Our team started about 3 years ago, it currently includes about 8 data scientists, plus some other assissting positions. We have room to grow but even in this number we are probably the biggest Data science team in the region.
We are mainly working in the field of Natural Language Processing (NLP). Its specific due to the fact that machine learning models do not involve numbers, but unstructured text. For example, we work on various chatbots that communicate with end users using words. Therefore, we focus on automatic speech recognition, text-to-speech synthesis, natural language processing, and understanding unstructured text and anomaly detection in both text and metric data. This development is carried out within the international team of our concern. In addition, we are also working in the field of computer vision, where we are trying to simplify the processes of our accounting department.
What is the most difficult part of being a data scientist?
Our fuel is data and every data scientist complains about 2 things: low computing power and lack of data. For us, data are worth their weight in gold, we need to not only have them, but we need to prepare, process, normalize and clean them so that we can train a model with it. If it is a simple model, it can be trained in 5 minutes. If we are talking about models for e.g. automatic speech recognition, computer vision or NLP, it takes days or even weeks. The more complex the model, the more complex task it is. Going back to the fact that machine learning models are actually mathematical equations with lots of variables, the most complex models have up to a billion variables that have to be learned in the training process, so it often takes an awfully long time.
We know you are also involved in AI ethics issues, how specifically?
I am trying to engage in this area as a member of the Commission for Ethics and Regulation of Artificial Intelligence, which was established by the Ministry of Investment, Regional Development and Informatization of the Slovak Republic. Development is unstoppable and the problem of ethicality has been and will continue to be there. It has already occurred, for example, in several countries, so it is essential to learn from the mistakes of others and to help by setting up regulations for this sector. So that the ethical aspect is preserved, but also so that the development of AI is not unnecessarily blocked. Our Commission assists the Ministry in commenting on these topics, whether within the EU, UNESCO or the OECD, as these regulations are mostly made at supranational level.

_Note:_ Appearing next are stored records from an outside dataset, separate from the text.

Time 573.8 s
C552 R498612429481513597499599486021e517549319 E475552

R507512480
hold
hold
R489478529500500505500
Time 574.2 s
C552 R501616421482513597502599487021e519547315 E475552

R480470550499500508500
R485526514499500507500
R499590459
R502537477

How do you see the future of AI?
The future of AI is inevitable, but I am not one to exaggerate. For example, autonomous cars can reduce the accident rate over the next few years. Based on mileage and accident statistics, the autopilot in Tesla is more reliable than humans, even if it doesn't work 100%. However, people fear autopilot because they may be that one thousandth of a percent. It's similar to the fear of flying although it's statistically the safest means of transportation. In the future, I expect machine learning models to be deployed everywhere until something better is invented to replace them.

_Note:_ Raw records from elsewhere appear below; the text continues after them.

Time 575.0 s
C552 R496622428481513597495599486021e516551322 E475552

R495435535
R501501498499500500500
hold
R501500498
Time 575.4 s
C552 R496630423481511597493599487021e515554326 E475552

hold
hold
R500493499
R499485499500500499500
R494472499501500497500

What do you think a person needs to work in data science?
Abstract thinking, creativity, willingness to explore things in depth and to constantly learn new things. It is sometimes said that data science is more about art than science. We often don't know ahead of time what the right solution is until we try it. Abstract thinking is necessary for the aforementioned model architectures with hundreds of thousands to billions of variables. With that many, it's impossible to draft everything, you have to put things together in your head. Often we need to think of the data as matrices that go into the models we design to make it right and make it behave the way we want it to behave.

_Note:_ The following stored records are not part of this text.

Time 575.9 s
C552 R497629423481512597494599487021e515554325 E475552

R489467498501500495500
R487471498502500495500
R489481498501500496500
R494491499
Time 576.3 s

Then it's also the desire to constantly learn new things. Because the times are not standing still and this area is always growing and evolving. What was true today may not be true at all a month from now. An essential part of a data scientist's skillset is working with data. Not only processing and modifying them into a suitable form, but often also collecting them from the Internet – as the customer does not have data or does not have them in sufficient quantity, the data scientist must be creative enough in this regard.